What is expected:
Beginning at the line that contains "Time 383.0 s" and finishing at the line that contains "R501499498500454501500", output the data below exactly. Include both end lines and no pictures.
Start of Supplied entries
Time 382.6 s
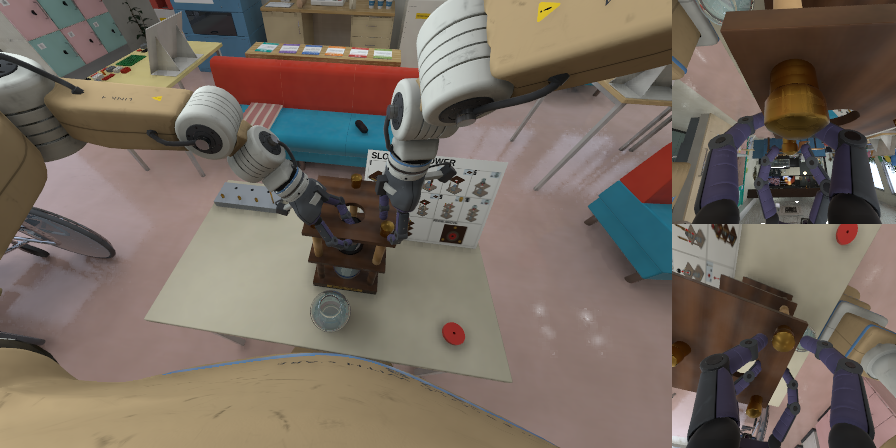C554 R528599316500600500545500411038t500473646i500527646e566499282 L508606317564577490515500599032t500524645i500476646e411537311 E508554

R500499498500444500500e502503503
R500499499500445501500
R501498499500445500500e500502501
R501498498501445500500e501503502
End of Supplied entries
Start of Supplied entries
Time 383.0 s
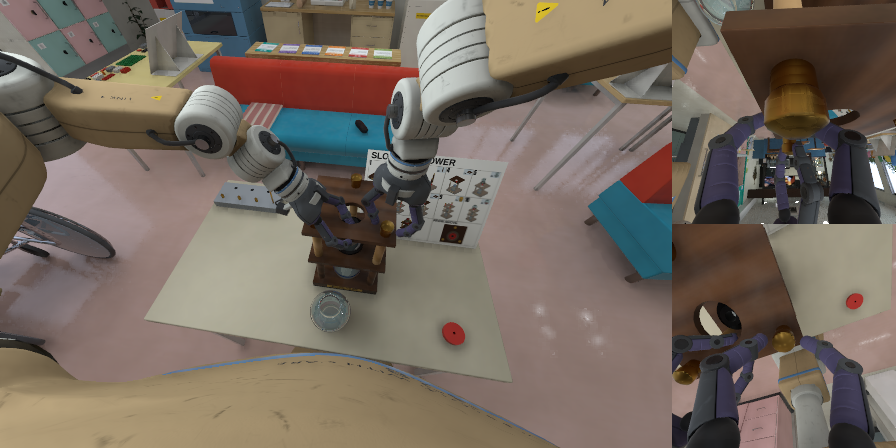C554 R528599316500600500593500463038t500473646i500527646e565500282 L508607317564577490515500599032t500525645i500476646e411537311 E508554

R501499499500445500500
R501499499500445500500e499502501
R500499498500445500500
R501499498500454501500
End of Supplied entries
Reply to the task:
Time 383.0 s
C554 R528599316500600500593500463038t500473646i500527646e565500282 L508607317564577490515500599032t500525645i500476646e411537311 E508554

R501499499500445500500
R501499499500445500500e499502501
R500499498500445500500
R501499498500454501500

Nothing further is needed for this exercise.